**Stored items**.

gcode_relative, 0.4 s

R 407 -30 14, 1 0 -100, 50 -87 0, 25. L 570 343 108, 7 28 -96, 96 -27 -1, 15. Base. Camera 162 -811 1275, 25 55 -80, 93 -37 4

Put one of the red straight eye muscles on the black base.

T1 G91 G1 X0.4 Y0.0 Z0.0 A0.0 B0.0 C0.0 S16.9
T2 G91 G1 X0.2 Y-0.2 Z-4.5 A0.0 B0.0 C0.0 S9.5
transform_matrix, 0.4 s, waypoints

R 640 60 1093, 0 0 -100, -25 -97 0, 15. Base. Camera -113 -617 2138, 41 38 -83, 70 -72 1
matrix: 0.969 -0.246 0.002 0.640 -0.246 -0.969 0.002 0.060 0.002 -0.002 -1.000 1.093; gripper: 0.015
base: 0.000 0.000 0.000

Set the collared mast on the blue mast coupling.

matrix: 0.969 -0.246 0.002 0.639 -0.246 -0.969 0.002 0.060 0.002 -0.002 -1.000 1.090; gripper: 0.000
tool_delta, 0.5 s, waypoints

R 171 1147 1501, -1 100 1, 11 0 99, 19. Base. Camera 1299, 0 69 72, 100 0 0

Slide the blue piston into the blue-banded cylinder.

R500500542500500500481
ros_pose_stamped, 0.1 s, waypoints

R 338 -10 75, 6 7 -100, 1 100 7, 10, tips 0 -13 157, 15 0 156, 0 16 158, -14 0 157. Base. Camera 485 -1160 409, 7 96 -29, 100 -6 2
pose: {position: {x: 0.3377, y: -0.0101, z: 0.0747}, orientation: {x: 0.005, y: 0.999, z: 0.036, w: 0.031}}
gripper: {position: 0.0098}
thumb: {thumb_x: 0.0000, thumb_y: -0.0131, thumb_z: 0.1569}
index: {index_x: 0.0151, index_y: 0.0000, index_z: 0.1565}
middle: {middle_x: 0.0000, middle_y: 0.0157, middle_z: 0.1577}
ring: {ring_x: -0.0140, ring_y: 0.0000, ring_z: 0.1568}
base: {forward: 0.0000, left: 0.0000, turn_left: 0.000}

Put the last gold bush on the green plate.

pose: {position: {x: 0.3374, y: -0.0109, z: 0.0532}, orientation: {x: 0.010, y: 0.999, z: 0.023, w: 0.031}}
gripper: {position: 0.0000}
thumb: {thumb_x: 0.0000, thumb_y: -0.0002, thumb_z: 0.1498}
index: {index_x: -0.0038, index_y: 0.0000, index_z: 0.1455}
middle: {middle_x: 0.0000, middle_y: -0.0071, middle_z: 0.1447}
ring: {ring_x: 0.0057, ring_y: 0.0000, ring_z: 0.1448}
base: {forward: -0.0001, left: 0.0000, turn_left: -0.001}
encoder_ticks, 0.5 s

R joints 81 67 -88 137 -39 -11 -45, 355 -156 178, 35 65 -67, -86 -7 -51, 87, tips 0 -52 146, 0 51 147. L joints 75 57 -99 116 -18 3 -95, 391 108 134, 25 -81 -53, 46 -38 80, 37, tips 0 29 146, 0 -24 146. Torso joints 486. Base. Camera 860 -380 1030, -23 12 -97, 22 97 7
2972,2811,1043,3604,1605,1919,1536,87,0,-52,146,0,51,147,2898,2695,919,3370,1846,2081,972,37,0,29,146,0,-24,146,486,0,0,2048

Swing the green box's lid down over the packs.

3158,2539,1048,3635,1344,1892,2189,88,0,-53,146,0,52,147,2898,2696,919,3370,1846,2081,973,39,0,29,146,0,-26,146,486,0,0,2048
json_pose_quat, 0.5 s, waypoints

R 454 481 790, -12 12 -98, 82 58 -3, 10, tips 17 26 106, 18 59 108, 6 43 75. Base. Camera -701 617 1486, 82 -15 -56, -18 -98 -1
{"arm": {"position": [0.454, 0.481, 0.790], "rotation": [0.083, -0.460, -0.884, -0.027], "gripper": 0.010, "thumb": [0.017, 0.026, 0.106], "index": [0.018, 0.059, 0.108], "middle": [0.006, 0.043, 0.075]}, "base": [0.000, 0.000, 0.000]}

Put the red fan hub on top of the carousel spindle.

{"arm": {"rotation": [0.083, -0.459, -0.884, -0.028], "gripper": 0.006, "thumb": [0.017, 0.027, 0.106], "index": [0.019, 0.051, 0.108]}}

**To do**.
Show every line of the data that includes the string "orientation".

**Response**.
pose: {position: {x: 0.3377, y: -0.0101, z: 0.0747}, orientation: {x: 0.005, y: 0.999, z: 0.036, w: 0.031}}
pose: {position: {x: 0.3374, y: -0.0109, z: 0.0532}, orientation: {x: 0.010, y: 0.999, z: 0.023, w: 0.031}}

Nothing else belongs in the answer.